Car, d’ores et déjà, les dossiers s’accumulent sur ce qui devient désormais son bureau – la passation officielle de pouvoir aura lieu le 17 juillet – au dernier étage du 55, avenue Bosquet, à Paris. Pas le temps de souffler : il va falloir s’attaquer dès la rentrée au second volet de l’agenda autonome des partenaires sociaux, dont le programme vient d'être bouclé par son prédécesseur, avec ses homologues de la CPME et de l’U2P, ainsi qu’avec les dirigeants des organisations syndicales. Et le calendrier est chargé : gouvernance des groupes de protection sociale qui doit commencer dès cet été ; convention quadriennale Agirc-Arrco prévue pour s’engager à la rentrée ; lancement du comité de suivi de l’ANI télétravail de 2020 : lancement du comité paritaire de transposition de l’ANI sur le partage de la valeur ; diagnostic sur la prévoyance des non-cadres et valorisation des parcours syndicaux. Autant de négociations à venir pour lesquelles il va falloir trouver des négociateurs patronaux dans le cadre d’un état-major du Medef à reconstituer d’urgence.

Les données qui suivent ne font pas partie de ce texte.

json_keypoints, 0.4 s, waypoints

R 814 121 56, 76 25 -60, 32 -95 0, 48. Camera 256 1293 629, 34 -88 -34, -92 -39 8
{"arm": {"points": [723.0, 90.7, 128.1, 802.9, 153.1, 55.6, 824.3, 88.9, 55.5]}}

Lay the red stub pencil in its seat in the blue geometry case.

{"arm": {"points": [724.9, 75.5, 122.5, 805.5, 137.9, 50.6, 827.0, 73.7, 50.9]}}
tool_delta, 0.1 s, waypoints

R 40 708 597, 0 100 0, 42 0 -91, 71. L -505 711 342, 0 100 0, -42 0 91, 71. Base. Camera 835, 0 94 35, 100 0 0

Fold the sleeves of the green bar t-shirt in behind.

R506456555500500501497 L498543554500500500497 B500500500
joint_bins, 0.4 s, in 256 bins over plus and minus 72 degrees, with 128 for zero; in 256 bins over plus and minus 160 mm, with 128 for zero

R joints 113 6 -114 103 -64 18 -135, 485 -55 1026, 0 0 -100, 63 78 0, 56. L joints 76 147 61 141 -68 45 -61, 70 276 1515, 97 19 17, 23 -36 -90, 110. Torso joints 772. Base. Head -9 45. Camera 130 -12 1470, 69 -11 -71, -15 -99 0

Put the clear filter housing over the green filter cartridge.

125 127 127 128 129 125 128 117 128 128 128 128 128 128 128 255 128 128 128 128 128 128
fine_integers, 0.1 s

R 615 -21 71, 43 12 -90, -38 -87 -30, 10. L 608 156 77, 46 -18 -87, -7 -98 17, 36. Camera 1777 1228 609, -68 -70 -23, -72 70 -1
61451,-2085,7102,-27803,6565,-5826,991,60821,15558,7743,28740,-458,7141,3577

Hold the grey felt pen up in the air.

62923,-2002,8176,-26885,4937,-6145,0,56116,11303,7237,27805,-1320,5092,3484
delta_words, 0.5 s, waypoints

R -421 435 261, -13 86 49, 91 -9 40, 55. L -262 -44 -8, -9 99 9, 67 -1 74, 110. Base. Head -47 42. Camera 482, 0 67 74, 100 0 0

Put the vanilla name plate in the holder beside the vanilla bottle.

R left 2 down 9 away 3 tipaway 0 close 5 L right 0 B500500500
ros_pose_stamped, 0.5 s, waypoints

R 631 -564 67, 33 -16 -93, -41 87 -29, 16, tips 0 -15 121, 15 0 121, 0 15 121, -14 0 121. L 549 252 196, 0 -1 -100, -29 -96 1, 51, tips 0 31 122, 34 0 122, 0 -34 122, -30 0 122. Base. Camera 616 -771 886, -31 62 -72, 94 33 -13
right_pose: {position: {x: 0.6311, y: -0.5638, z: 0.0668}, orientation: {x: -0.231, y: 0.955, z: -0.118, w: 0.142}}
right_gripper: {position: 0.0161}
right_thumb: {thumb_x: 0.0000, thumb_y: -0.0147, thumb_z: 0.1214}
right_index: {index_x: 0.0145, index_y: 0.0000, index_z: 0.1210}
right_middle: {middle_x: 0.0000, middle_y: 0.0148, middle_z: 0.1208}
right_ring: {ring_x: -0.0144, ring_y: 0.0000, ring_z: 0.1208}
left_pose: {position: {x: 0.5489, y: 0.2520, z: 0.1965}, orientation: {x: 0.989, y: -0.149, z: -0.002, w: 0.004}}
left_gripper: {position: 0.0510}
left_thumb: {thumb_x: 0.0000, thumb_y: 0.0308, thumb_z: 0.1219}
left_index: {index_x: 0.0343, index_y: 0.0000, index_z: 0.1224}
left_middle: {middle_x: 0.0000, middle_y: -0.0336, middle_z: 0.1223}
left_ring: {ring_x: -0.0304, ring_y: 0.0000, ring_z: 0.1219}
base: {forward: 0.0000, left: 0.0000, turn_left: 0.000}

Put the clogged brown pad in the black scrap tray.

C’est d’ailleurs l’autre défi immédiat qui attend Patrick Martin : renouveler l’exécutif de l’organisation et y faire revenir les penseurs susceptibles de redonner une colonne vertébrale doctrinale à l’organisation. Une absence qui a lourdement pesé ces cinq dernières années au sein d’un Medef qui s’est un peu laissé porter par les réformes initiées par l’exécutif et qui allaient dans son sens. Mais alors que, galvanisés par la lutte contre la réforme des retraites, les syndicats ont retrouvé du poil de la bête, le Medef, lui, s’est un peu endormi dans un confort ouaté… Si le nouveau patron des patrons entend bien continuer à accompagner le Gouvernement dans ses réformes de baisse du coût du travail et d’augmentation de l’âge légal de départ à la retraite, il sait que le mouvement va devoir recommencer à phosphorer. Dans son programme, Patrick Martin entendait mettre sur pied un « Medef lab » chargé, en collaboration avec différents think tanks, de faire revenir les intellos rue Bosquet. Et même de créer un poste inédit de vice-présidente en charge des idées et de la prospective, qu’il compte proposer à « une femme entrepreneuse de haut niveau ». Tout un programme.